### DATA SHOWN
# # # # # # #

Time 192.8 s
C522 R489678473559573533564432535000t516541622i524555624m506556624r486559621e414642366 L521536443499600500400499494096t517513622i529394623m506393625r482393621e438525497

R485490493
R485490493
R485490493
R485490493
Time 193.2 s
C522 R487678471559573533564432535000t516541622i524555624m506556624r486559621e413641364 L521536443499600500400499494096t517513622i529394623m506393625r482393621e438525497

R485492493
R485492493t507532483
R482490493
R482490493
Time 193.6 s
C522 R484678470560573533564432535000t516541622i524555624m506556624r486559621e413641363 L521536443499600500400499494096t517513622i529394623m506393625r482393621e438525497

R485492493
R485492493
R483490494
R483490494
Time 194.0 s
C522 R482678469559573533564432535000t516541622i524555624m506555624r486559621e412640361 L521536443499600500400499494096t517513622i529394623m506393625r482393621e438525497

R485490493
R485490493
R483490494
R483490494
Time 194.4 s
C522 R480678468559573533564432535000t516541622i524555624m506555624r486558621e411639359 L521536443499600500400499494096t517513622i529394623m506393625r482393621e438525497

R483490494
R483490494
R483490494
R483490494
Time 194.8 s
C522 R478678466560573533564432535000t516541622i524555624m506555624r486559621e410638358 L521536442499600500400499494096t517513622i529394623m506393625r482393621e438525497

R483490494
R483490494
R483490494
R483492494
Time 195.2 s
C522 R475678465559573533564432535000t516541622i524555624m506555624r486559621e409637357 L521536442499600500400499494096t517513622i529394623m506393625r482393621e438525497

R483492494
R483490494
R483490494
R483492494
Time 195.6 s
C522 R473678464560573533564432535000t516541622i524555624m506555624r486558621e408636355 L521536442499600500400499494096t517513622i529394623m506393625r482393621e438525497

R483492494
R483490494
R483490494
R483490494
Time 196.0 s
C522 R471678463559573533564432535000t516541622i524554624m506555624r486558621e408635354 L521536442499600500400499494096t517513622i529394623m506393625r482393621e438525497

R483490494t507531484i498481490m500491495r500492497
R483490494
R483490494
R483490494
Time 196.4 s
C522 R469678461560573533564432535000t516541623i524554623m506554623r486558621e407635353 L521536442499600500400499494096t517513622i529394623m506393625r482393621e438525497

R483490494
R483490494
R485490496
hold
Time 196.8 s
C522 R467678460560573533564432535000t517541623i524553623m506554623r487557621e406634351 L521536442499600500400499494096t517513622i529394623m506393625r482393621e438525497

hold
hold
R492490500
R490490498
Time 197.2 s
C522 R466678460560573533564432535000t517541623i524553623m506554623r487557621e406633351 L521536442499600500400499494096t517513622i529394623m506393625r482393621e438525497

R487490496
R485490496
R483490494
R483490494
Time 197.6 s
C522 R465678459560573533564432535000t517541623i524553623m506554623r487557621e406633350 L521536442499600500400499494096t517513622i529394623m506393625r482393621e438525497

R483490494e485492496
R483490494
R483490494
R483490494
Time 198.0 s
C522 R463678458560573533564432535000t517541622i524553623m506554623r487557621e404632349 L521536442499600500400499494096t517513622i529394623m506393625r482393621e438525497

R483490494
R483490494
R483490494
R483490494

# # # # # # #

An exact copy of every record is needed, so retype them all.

Time 192.8 s
C522 R489678473559573533564432535000t516541622i524555624m506556624r486559621e414642366 L521536443499600500400499494096t517513622i529394623m506393625r482393621e438525497

R485490493
R485490493
R485490493
R485490493
Time 193.2 s
C522 R487678471559573533564432535000t516541622i524555624m506556624r486559621e413641364 L521536443499600500400499494096t517513622i529394623m506393625r482393621e438525497

R485492493
R485492493t507532483
R482490493
R482490493
Time 193.6 s
C522 R484678470560573533564432535000t516541622i524555624m506556624r486559621e413641363 L521536443499600500400499494096t517513622i529394623m506393625r482393621e438525497

R485492493
R485492493
R483490494
R483490494
Time 194.0 s
C522 R482678469559573533564432535000t516541622i524555624m506555624r486559621e412640361 L521536443499600500400499494096t517513622i529394623m506393625r482393621e438525497

R485490493
R485490493
R483490494
R483490494
Time 194.4 s
C522 R480678468559573533564432535000t516541622i524555624m506555624r486558621e411639359 L521536443499600500400499494096t517513622i529394623m506393625r482393621e438525497

R483490494
R483490494
R483490494
R483490494
Time 194.8 s
C522 R478678466560573533564432535000t516541622i524555624m506555624r486559621e410638358 L521536442499600500400499494096t517513622i529394623m506393625r482393621e438525497

R483490494
R483490494
R483490494
R483492494
Time 195.2 s
C522 R475678465559573533564432535000t516541622i524555624m506555624r486559621e409637357 L521536442499600500400499494096t517513622i529394623m506393625r482393621e438525497

R483492494
R483490494
R483490494
R483492494
Time 195.6 s
C522 R473678464560573533564432535000t516541622i524555624m506555624r486558621e408636355 L521536442499600500400499494096t517513622i529394623m506393625r482393621e438525497

R483492494
R483490494
R483490494
R483490494
Time 196.0 s
C522 R471678463559573533564432535000t516541622i524554624m506555624r486558621e408635354 L521536442499600500400499494096t517513622i529394623m506393625r482393621e438525497

R483490494t507531484i498481490m500491495r500492497
R483490494
R483490494
R483490494
Time 196.4 s
C522 R469678461560573533564432535000t516541623i524554623m506554623r486558621e407635353 L521536442499600500400499494096t517513622i529394623m506393625r482393621e438525497

R483490494
R483490494
R485490496
hold
Time 196.8 s
C522 R467678460560573533564432535000t517541623i524553623m506554623r487557621e406634351 L521536442499600500400499494096t517513622i529394623m506393625r482393621e438525497

hold
hold
R492490500
R490490498
Time 197.2 s
C522 R466678460560573533564432535000t517541623i524553623m506554623r487557621e406633351 L521536442499600500400499494096t517513622i529394623m506393625r482393621e438525497

R487490496
R485490496
R483490494
R483490494
Time 197.6 s
C522 R465678459560573533564432535000t517541623i524553623m506554623r487557621e406633350 L521536442499600500400499494096t517513622i529394623m506393625r482393621e438525497

R483490494e485492496
R483490494
R483490494
R483490494
Time 198.0 s
C522 R463678458560573533564432535000t517541622i524553623m506554623r487557621e404632349 L521536442499600500400499494096t517513622i529394623m506393625r482393621e438525497

R483490494
R483490494
R483490494
R483490494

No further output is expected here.